Fotógrafa britânica retrata lugares onde ocorreram os fuzilamentos da I Guerra Mundial

Guillermo Altares
Soldados Ahmed ben Mohammed el Yadjizy, Ali ben Ahmed ben Frej ben Khelil, Hassen ben Ali ben Guerra el Amolani, Mohammed Ould Mohammed ben Ahmed / 17:00 / 15.12.1914 Verbranden-Molen, West-Vlaanderen.
Soldados Ahmed ben Mohammed el Yadjizy, Ali ben Ahmed ben Frej ben Khelil, Hassen ben Ali ben Guerra el Amolani, Mohammed Ould Mohammed ben Ahmed / 17:00 / 15.12.1914 Verbranden-Molen, West-Vlaanderen.Chloe Dewe Mathews

Depois de visitar os campos de batalha da Primeira Guerra Mundial, o escritor Geoff Dyer explicou que os monumentos aos mortos naquele conflito nos impressionam tanto porque são uma antecipação do que ia acontecer durante o século XX: a era da violência política em grande escala, do Holocausto e dos expurgos de Stalin, o tempo dos que vão e não regressam. A desaparição, a mistura de solidão e horror, é o que marca o livro de fotografias de Chloe Dewe Matthews, Shot at Dawn (Fuzilado ao Amanhecer), que acaba de ser publicado por Ivory Press com prólogo do próprio Dyer. Quando recebeu o pedido por parte da Rushkin School (equivalente à faculdade de belas artes) da Universidade de Oxford para realizar uma exposição relacionada com o centenário da Grande Guerra, que é lembrado neste ano, a fotógrafa britânica decidiu explorar um dos episódios mais terríveis do conflito (e nunca totalmente fechado): os fuzilados por se negarem a combater.
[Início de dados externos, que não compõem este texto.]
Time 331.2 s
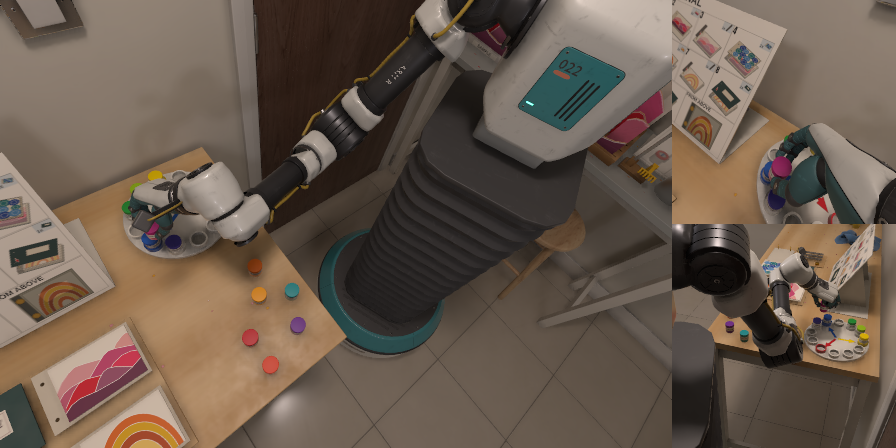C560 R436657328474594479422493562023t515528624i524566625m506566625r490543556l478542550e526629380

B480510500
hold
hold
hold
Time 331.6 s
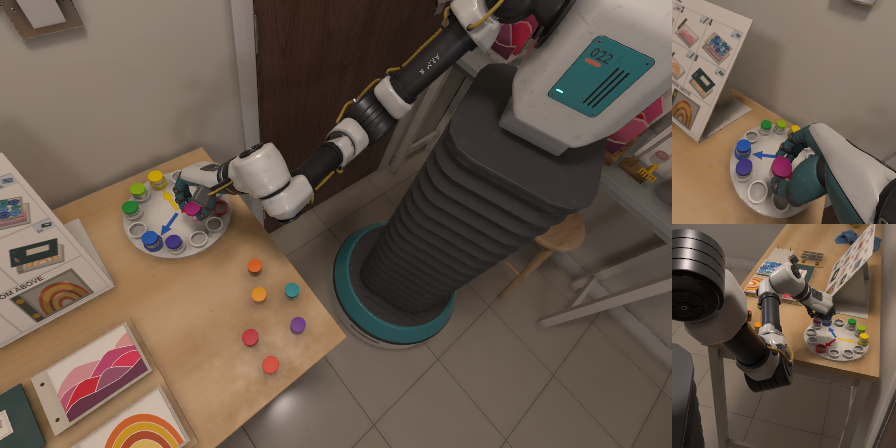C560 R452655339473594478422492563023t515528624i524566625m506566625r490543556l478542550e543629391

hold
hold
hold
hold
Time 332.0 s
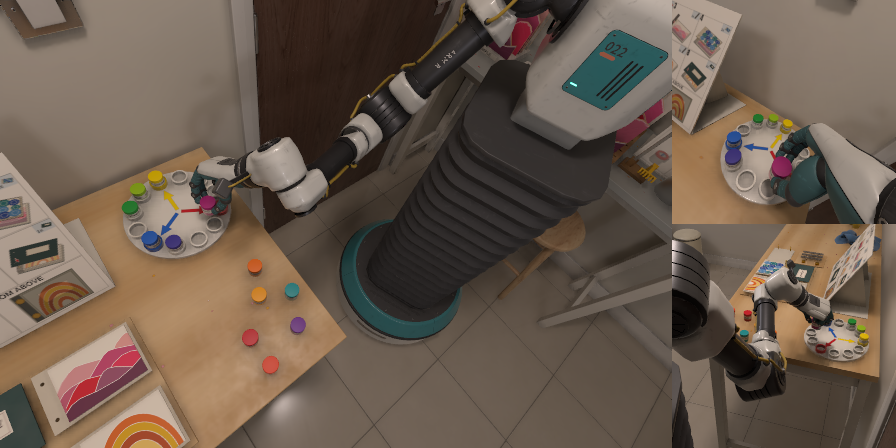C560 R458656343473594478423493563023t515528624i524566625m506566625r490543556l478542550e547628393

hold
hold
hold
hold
“Não tinha muito claro o que fazer e percorri vários campos de batalha, investiguei diferentes ideias e ao visitar In the Flandes Fields, um museu perto de Ypres, conversei com seu diretor, Piet Chielens, que é especialista nos fuzilados. Era uma história que conhecia pouco e que me deixou muito impressionada. É um dos aspectos menos conhecidos da I Guerra Mundial, porque, além do mais, os documentos só se tornaram públicos nos anos 80”, explica Chloe, em uma conversa por Skype. Durante 12 meses, ela se dedicou a investigar diferentes casos de soldados britânicos, franceses e belgas fuzilados nos campos de batalha da frente ocidental e depois localizou os lugares onde foram executadas as sentenças.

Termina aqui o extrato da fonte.